The study also reflects on the practical aspects of dealing with data protection laws, noting that existing tools are relevant but often need to be understood due to limited knowledge among users. Simplification and comprehensive training could enhance understanding and compliance. This was possible by introducing DLC. The DataLawCompanion (DLC) tool emerges as a vital resource for disseminating data protection laws. The DLC seeks to balance the promotion of innovation with the ethical compliance of data protection laws. It aspires to foster a paradigm shift in the management and perception of personal data. Overall, the study emphasises the importance of understanding compliance, mainly how some companies have successfully navigated these challenges and providing a model for smaller organisations to follow in developing mature data protection practices.
Recommendation
Compliance issues and lack of awareness are essential issues to consider.
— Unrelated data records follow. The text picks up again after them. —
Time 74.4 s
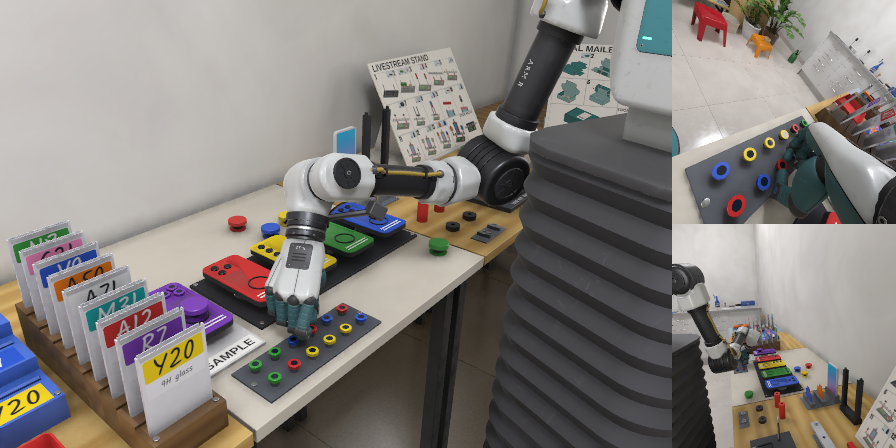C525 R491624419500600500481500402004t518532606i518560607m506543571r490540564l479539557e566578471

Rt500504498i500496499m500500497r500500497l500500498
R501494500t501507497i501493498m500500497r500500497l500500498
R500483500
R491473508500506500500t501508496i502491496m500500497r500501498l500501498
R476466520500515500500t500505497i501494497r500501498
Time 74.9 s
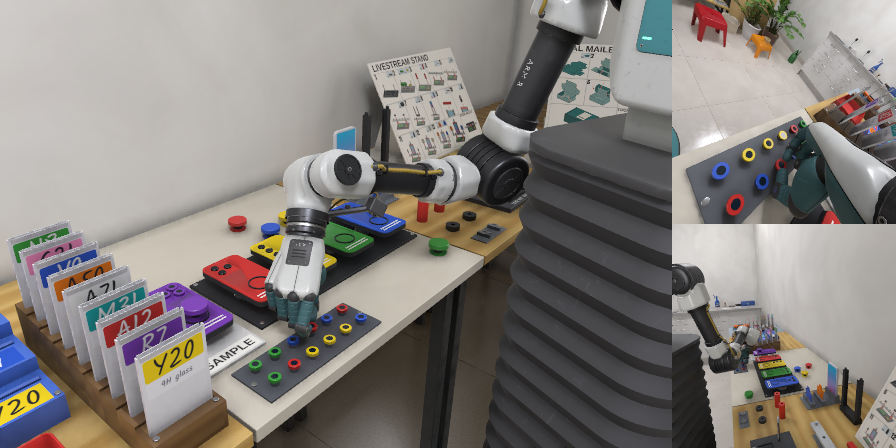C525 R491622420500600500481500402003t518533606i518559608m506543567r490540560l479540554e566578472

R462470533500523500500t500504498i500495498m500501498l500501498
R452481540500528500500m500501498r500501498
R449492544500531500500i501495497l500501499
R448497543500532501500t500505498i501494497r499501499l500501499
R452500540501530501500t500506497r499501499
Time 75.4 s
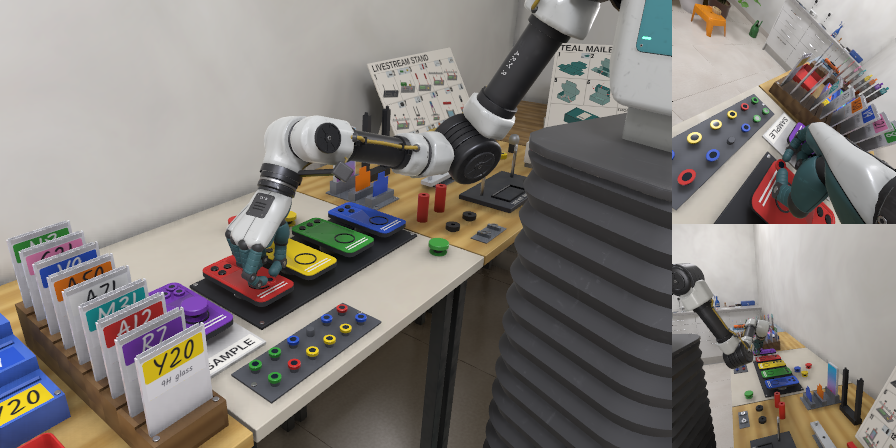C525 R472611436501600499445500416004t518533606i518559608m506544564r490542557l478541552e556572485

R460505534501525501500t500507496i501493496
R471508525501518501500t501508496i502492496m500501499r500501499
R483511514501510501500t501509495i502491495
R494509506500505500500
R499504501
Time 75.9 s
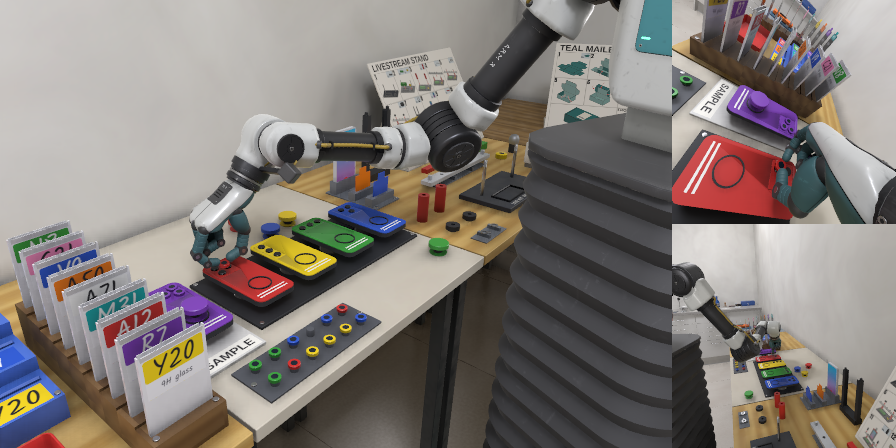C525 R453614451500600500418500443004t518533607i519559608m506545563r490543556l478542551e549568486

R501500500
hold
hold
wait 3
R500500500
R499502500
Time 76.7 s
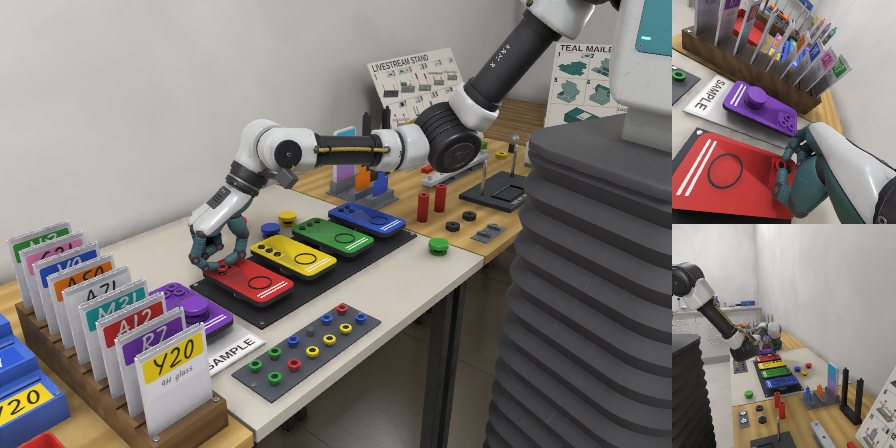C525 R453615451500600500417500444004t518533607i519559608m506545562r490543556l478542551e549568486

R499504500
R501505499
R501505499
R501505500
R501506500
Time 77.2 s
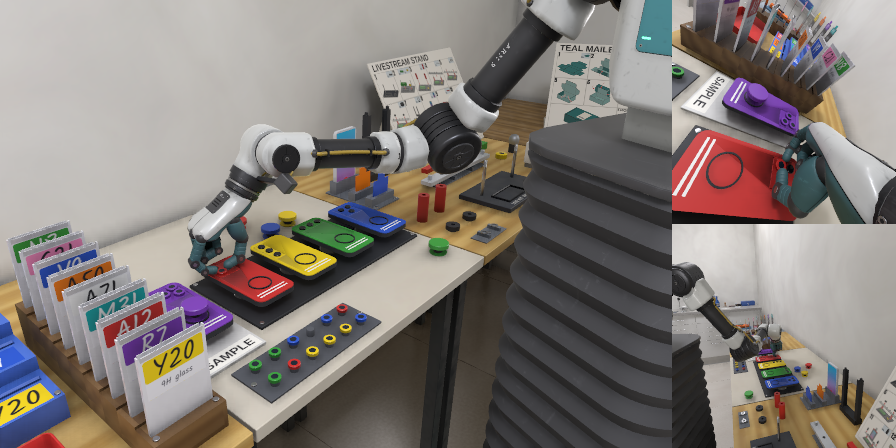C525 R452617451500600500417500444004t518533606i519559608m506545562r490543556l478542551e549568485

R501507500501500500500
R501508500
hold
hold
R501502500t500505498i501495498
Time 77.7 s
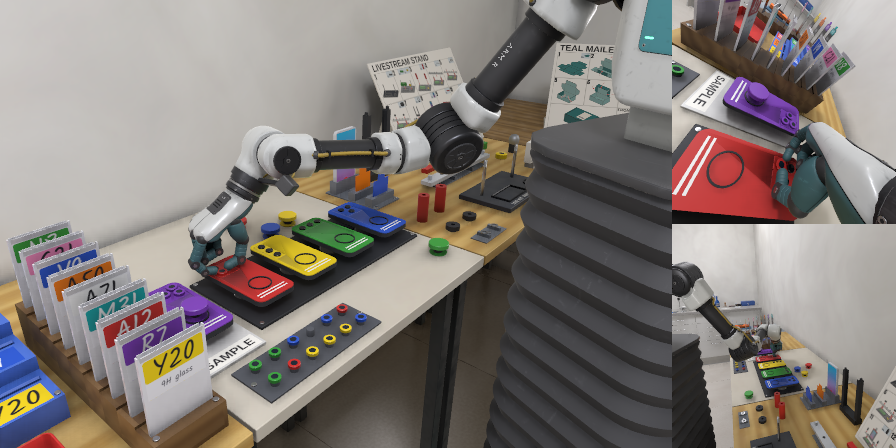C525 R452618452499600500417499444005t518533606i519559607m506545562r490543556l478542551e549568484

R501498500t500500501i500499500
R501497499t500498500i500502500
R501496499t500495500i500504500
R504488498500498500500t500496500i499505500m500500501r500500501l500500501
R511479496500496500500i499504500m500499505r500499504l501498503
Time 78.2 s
We recommend that organisations embrace clear, easily understandable language when dealing with online forms to avoid ambiguity, this tool is DLC. The tool search through into the results derived from the analysis of questionnaires and the DataLawCompanion (DLC) tool, which is focused on fostering widespread awareness and ensuring adherence to Data Protection Laws. Training should be conducted for members so that they are sufficiently aware of the issues. Simple tools should also be adopted to enable different groups of people to interact and use. It is viable for data protection law regulators to allow other companies with strong data protection measures to act as data service providers. The regulators must see the need for experts to explain compliance issues to individuals in different organisations. Nevertheless, the same privilege given to experts risks isolating smaller companies with constrained resources to compete effectively.
Notes
[4] Zero-shot learning, few-shot learning, and one-shot are all techniques that allow a machine learning model to make predictions for new classes with limited labelled data.
Acknowledgements
We thank the African Population and Health Research Center (APHRC), which hosts the Implementation Network for Sharing Population Information from Research Entities (INSPIRE), for providing us with a small grant to organize activities that led to the development of this Web application. The INSPIRE Network aspires to develop a data governance framework that facilitates collaborative evidence generation for policy impact. The authors (developers) received no direct funding to prepare this Web App.
Competing Interests
The authors have no competing interests to declare.